More unboxing. It includes a CR2032 coin cell in the box. Handy when the product line’s premise is ultra low power. It includes two usb cables, one mini, one micro. What the hell. why are you using mixed connectors?! (One for debug, one for user, similar to the original STM32F4 discovery)
Nice looking board, nice screen. Factory demo software is space invaders! Nice demo of touch buttons, physical buttons and the screen. Startup screen shows the debugger state as well. Expansion header seems to have a full silkscreen with correct positioning. Debug connector for connecting your own debug hardware is the full ARM Cortex with trace header, 2×10@1.27mm pitch. This is somewhat unusual, I’ve never had one that broke out the full ETM pins.
The kit user guide implies that there’s a USB flash drive in the box, containing simplicity studio. Thankfully that’s not the case. That would have been really wasteful. (Yes, yes, helpful for some people with shitty internet, but incredibly wasteful for everyone else)
The onboard JLink OB also presents a mass storage device, with a (broken) mbed link, a link to the starter kit’s home page, and a link to simplicity studio’s homepage.

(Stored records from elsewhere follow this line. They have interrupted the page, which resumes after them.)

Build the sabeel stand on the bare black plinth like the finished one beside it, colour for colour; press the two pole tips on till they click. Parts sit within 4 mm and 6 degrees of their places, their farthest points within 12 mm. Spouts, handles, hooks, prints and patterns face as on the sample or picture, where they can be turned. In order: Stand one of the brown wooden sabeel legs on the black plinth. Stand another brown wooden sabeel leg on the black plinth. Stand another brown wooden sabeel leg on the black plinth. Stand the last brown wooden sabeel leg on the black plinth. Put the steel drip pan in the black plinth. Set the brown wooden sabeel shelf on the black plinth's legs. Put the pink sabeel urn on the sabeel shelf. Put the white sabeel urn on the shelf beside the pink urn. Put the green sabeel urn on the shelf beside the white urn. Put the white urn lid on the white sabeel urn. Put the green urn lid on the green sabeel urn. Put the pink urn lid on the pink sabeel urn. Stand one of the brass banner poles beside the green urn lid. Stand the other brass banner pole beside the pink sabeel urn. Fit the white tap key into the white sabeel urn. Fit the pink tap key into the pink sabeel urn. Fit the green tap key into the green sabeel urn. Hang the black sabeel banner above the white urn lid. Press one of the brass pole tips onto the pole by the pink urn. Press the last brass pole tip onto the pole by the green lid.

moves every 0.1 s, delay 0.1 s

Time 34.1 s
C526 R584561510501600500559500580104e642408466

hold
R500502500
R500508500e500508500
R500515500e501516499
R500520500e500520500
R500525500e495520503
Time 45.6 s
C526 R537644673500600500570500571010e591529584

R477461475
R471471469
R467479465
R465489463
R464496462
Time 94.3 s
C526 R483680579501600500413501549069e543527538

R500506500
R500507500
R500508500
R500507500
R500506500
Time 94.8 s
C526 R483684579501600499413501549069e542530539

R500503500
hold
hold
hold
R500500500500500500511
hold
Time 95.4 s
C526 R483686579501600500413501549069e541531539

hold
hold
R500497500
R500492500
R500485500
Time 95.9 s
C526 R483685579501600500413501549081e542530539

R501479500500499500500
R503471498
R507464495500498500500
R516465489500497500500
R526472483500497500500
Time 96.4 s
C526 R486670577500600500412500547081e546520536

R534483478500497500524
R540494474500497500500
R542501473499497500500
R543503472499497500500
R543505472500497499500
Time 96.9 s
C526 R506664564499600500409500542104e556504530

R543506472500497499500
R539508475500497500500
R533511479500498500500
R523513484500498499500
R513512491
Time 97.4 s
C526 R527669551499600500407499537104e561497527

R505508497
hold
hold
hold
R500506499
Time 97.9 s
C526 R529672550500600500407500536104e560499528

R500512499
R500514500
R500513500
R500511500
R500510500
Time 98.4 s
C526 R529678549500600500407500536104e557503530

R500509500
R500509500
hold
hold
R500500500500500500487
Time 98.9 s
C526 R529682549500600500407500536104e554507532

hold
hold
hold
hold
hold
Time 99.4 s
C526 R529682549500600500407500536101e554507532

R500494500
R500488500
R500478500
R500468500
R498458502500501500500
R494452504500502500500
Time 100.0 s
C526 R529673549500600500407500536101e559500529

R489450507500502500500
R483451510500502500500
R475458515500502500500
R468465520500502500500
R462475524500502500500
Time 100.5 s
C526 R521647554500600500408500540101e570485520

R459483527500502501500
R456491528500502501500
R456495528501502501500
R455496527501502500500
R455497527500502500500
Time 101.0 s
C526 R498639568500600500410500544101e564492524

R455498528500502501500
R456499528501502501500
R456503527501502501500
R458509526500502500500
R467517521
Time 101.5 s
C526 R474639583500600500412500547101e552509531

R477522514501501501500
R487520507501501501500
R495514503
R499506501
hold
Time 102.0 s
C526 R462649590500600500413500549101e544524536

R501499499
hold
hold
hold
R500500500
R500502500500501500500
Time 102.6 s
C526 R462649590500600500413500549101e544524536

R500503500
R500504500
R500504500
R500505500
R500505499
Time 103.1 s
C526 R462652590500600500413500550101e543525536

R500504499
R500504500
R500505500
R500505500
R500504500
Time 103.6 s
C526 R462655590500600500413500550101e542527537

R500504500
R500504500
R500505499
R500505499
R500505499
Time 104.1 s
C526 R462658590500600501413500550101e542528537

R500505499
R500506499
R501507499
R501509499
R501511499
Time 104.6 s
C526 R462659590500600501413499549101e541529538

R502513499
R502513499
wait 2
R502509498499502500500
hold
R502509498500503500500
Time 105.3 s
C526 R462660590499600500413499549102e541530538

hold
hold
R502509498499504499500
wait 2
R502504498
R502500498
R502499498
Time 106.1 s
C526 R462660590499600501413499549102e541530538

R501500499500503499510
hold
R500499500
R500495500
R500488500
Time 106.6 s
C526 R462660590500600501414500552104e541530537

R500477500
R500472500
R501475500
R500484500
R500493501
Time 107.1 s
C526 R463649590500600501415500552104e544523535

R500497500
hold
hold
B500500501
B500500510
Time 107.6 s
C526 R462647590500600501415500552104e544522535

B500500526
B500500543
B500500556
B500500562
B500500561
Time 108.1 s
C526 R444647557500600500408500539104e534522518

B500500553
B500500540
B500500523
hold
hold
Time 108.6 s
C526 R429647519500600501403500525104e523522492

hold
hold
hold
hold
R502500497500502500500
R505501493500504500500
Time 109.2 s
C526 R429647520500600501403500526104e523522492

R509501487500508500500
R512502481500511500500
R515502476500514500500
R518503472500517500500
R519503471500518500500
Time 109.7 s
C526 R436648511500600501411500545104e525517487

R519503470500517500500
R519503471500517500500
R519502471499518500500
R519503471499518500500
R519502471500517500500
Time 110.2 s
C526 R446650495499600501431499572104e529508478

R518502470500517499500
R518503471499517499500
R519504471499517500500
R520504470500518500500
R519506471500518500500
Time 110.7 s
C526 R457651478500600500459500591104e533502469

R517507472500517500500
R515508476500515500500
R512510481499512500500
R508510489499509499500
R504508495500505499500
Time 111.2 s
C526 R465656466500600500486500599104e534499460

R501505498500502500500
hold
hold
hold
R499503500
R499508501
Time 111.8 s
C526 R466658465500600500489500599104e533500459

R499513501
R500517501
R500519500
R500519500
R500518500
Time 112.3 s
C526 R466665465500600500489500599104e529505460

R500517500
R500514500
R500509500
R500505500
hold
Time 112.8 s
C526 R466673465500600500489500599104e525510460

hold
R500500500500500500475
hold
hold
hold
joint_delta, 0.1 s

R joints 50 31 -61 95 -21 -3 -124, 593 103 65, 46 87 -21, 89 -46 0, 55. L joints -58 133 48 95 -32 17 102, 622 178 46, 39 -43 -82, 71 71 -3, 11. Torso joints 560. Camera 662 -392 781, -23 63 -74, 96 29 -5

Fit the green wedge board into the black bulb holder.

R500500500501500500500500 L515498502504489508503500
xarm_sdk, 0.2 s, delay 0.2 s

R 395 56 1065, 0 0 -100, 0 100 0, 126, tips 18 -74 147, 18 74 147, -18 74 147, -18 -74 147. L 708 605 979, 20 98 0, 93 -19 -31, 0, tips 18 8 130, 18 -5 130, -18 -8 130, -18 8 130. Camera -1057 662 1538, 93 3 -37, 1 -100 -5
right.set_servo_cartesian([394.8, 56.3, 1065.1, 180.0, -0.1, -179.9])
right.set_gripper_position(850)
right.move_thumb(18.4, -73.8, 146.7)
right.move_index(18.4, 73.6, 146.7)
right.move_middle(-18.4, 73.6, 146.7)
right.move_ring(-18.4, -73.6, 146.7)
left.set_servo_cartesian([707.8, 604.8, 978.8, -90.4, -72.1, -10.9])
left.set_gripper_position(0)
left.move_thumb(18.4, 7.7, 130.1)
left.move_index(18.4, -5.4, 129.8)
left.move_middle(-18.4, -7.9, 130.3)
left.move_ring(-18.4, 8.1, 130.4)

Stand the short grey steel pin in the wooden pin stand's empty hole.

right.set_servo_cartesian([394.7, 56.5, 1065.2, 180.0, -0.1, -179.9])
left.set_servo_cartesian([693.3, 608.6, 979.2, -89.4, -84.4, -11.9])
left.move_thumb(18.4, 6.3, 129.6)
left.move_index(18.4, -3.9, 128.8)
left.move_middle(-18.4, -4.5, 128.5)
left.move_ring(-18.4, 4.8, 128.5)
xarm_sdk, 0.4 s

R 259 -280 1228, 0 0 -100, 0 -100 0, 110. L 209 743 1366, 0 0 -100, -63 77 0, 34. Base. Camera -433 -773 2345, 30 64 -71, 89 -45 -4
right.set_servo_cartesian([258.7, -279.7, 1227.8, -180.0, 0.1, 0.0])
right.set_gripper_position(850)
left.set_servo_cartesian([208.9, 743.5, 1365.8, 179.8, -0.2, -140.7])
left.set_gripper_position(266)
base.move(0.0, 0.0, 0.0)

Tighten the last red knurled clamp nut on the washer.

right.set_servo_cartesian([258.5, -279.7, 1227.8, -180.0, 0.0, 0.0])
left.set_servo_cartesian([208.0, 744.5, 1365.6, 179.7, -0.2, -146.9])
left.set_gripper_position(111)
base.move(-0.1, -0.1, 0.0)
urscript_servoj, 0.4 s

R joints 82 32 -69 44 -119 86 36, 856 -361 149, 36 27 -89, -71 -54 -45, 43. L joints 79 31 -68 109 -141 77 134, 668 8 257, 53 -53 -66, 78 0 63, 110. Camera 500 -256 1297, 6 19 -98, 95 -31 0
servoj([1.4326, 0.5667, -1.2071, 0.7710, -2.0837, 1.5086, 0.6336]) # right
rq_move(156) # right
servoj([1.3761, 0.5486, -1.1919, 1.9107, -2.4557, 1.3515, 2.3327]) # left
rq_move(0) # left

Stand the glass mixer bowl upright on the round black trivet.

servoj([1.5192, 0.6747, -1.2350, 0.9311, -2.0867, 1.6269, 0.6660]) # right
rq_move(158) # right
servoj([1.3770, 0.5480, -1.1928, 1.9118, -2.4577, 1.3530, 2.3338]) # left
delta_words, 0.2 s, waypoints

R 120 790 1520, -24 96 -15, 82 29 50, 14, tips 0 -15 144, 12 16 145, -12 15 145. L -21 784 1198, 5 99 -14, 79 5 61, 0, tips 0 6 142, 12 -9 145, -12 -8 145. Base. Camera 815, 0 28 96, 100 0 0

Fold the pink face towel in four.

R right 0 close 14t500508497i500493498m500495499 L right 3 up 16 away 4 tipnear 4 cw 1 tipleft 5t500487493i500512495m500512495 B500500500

Rather shitty filenames, but I guess that helped someone’s day :) Bit lame about the mbed link not working though. It looks like something that mbed setup to be permanent, but someone overlooked somewhere: http://mbed.org/device/?code=200501120000B7A4D74B847B (Update: It might actually work, but mbed’s website was hacked at the time of writing….)
The rest of the kit user guide doc is rather sparse, (to be polite) simply containing some screenshots of how to run demos and get more information from within Simplicity studio. The kit home page does have a link to download the schematics though, that’s nice.